A California judge has dismissed a customer lawsuit stemming from the 2006 theft of its security product source code from Symantec.

US District Court Judge Jon Tigar, sitting in San Francisco, tossed the case because the plaintiff, Texas resident Kathleen Haskins, failed to demonstrate that the product she purchased was among those impacted by the breach, according to court documents.

The dismissal was made following a motion filed by Symantec.

It wasn't until January 2012 that Symantec confirmed that hackers had accessed a portion of its source code in 2006, which impacted versions of four products released that year: Norton AntiVirus Corporate Edition, Norton Internet Security, Norton SystemWorks and pcAnywhere.

In April, Haskins filed a lawsuit on behalf of herself and other affected Symantec customers who didn't receive a “fully functional” product.

Tigar ruled last Friday, however, that the product mentioned in her complaint, Norton AntiVirus, was different than those determined to be compromised. He also found that she didn't adequately explain the relationship between it and the impacted products.
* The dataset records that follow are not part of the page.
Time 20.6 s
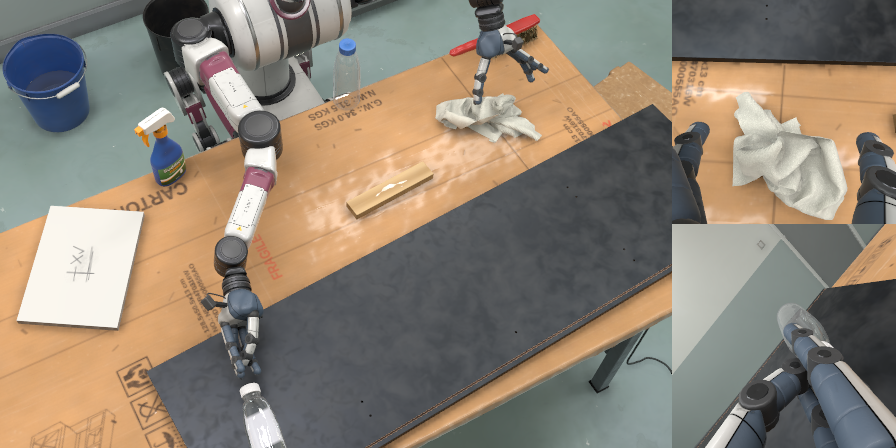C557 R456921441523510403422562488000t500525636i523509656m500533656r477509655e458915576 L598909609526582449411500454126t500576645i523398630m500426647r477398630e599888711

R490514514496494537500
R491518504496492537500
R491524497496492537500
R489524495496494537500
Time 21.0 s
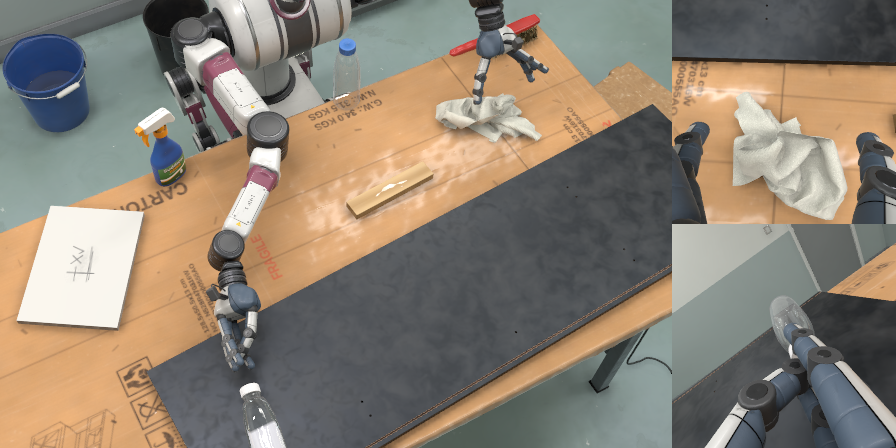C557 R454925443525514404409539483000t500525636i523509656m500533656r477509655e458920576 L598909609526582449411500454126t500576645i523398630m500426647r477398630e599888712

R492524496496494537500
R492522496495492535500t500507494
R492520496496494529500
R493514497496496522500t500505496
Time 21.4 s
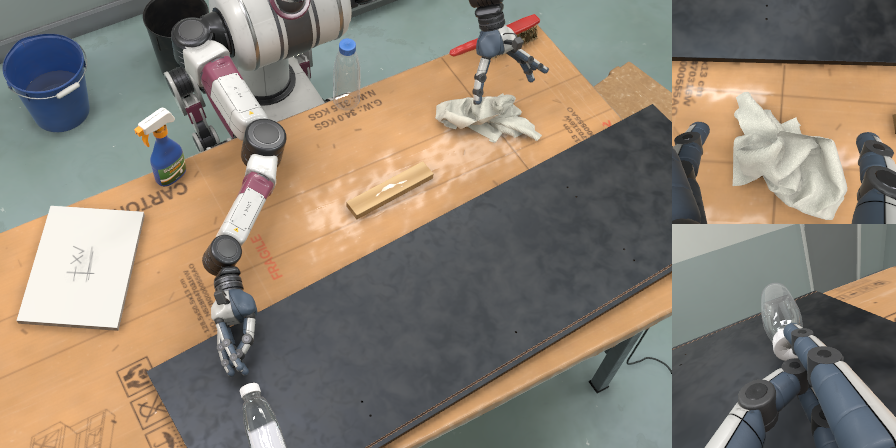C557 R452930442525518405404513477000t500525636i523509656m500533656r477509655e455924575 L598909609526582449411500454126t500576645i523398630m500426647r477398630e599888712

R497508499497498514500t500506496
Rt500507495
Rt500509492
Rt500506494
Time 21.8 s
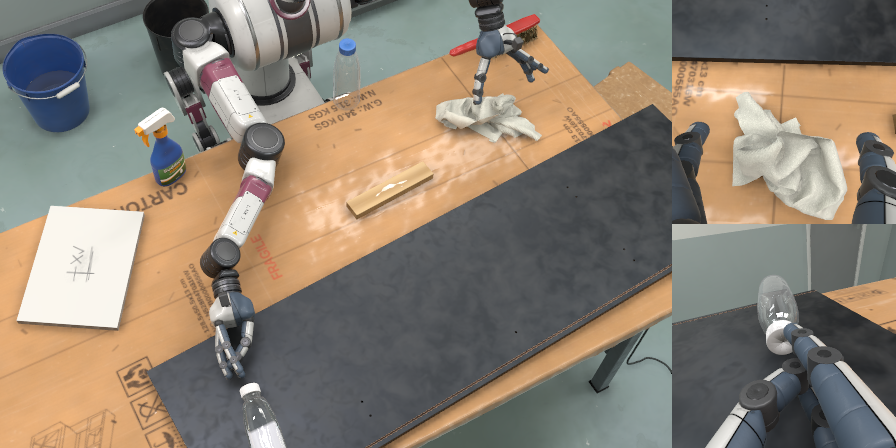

“[The] plaintiff cannot assert standing on her own behalf without clearly alleging that the product she purchased was among those that form the basis of her claim,” the order dismissing the suit said. “[The] plaintiff has not demonstrated her standing to bring this action, and the complaint must be dismissed.”

Tigar said that Haskins can file an amended complaint within 21 days of the order, if it contains additional facts absent in the current one.

Symantec declined to comment on the ruling to SC.